I agree with eco philosopher Rupert Read, who says, “This civilisation is finished.” He doesn’t mean that this is the end of civilisation, but that it’s the end of this way of life.

And although system change is paramount, who even wants to make the bigger personal choices that would make a difference, such as switching to a plant based diet and not flying except when really necessary?

No wonder there is  huge unconscious resistance to letting in the magnitude of the crisis. And no wonder that eco-anxiety is greatly on the rise, especially among the young. The American Psychological Association coined the definition of eco-anxiety  as “chronic fear of environmental doom.” The British Medical Journal (BMJ) recommends how to alleviate rising levels of climate anxiety in the eco-anxious young and old by any means that nurture optimism and hope. Particularly important, according to the BMJ, is connecting more strongly with nature.

There is now a lot of advice about eco-anxiety and how to manage and assuage it and I’m sure it’s all well meaning and helpful. People are advised to  limit their media consumption, learn self care, connect with others, limit your eco-focus to a few topics to avoid overwhelm, try therapy, etc.
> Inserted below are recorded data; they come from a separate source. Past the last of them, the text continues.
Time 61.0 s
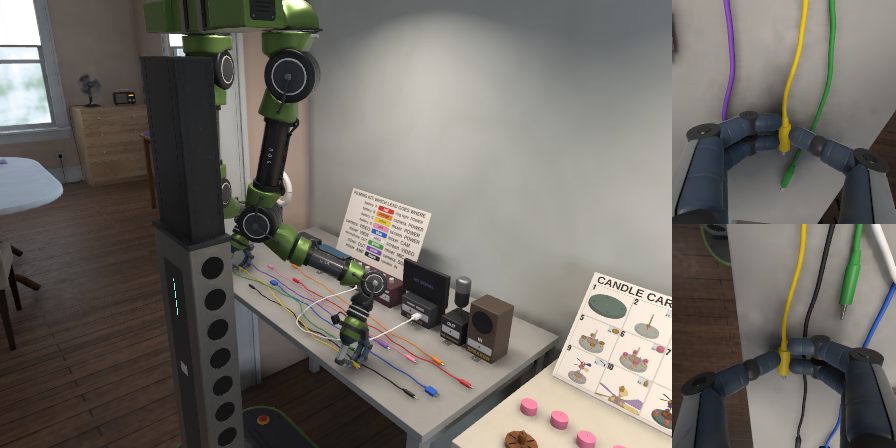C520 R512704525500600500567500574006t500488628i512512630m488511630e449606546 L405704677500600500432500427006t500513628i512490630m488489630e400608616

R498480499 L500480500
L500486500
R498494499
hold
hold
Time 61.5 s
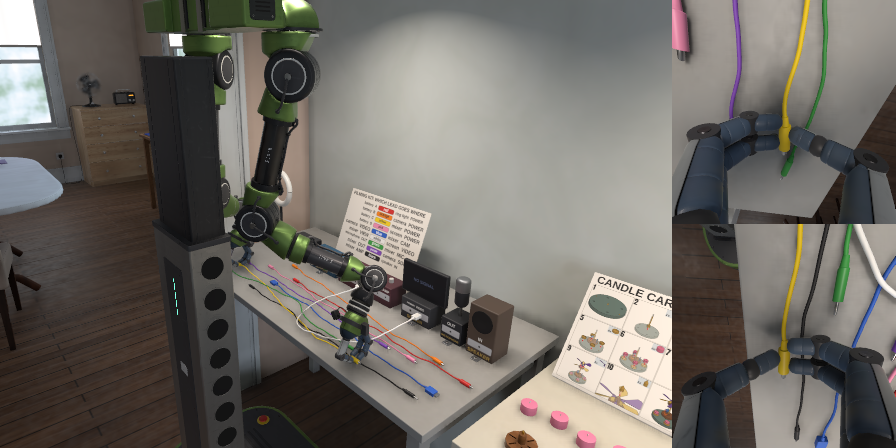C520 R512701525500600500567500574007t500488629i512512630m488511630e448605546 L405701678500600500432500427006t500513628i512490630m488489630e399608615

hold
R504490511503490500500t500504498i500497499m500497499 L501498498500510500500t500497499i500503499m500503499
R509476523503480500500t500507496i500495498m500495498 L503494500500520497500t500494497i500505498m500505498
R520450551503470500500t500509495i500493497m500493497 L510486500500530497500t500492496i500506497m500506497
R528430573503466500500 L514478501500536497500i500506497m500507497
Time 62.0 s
Yet I can’t help feeling that it is sane and normal to feel eco-anxiety as a valid response to our collective careering towards the cliff edge. So while I’m sure the above advice can help, what about embracing the emotional rawness and reality of our dilemma? 

My experience has been that while emotionally letting in the scale of our crisis – at least for moments – is undoubtedly disturbing, painful, and full of anguish, it’s different now. I still often feel anxiety and my grief can be painful, but I know it well and I am not a passive recipient or victim. I don’t flinch from the horror and I am doing whatever I can to help, irrespective of whether it looks hopeful or hopeless. For me it’s imperative to now live and align with what I know to be true, whatever the prospect; and in engaging like this, I find there are many kindred spirits who have given themselves to the same imperative. I don’t mean to suggest that I’m advocating some kind of masochism. Like everyone, I like to feel at peace and I derive great solace from simple things like growing vegetables and flowers or hiking. 
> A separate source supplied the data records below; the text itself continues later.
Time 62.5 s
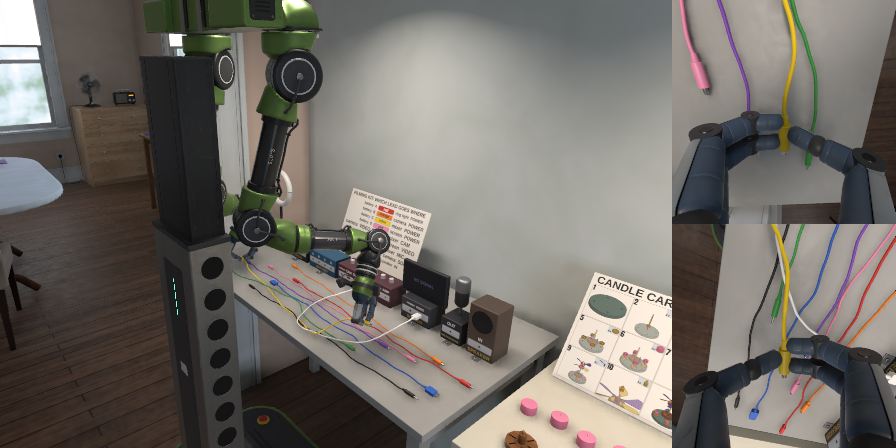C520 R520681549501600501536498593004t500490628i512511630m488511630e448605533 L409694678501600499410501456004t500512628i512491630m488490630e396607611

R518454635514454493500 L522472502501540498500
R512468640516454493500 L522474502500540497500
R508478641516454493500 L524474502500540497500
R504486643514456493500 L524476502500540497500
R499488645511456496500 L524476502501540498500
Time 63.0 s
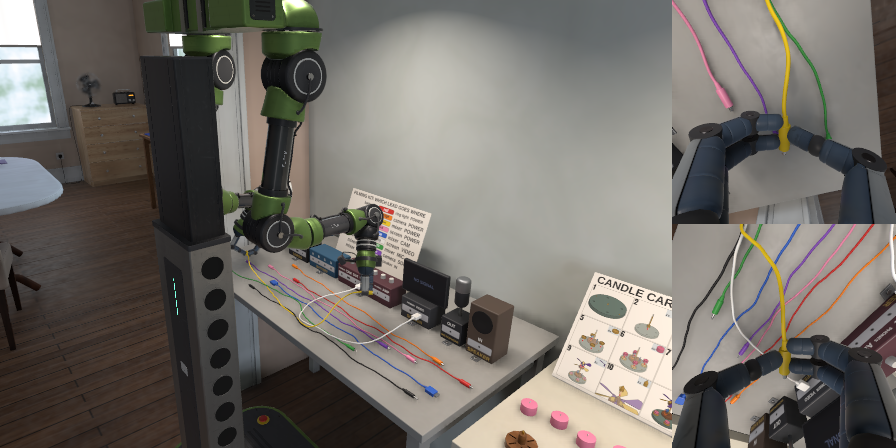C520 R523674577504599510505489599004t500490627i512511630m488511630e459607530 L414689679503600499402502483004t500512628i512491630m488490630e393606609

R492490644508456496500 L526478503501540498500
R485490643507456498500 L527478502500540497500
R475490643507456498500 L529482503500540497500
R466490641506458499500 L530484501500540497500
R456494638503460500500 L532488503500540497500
Also I discovered that the flip side of grief is love. The extent of my grief for the world is the extent of my love for the world. In not trying to get over grief, I’m finding that grief seems to be humanising me in unexpected ways; it’s humbling and has its roots in love of all creation. Far from having a paralysing and depressive effect, my experience is that eco grief softens the heart and seems to free me up. A bonus seems to be that I feel more alive in these last several years than I can remember for many years. This is such a unique existential moment to awaken to, that it unmoors me from old certainties. How should I live in light of what I now know? No humans have ever been in this situation before. Not that this predicament is anything we would ever wish for, yet in a certain way it is freeing as it throws into question my and our entire narratives. It can open the heart, with the emotional recognition of our complete interdependence with all life forms, releasing our empathy.

So I wonder if  this inquiry has shed any light on “Why aren’t we devastated?” I can say that it’s helped clarify my thoughts and feelings around it, and I hope it may be of some benefit to others, though I can’t claim to have come up with any clear answer to the initial question.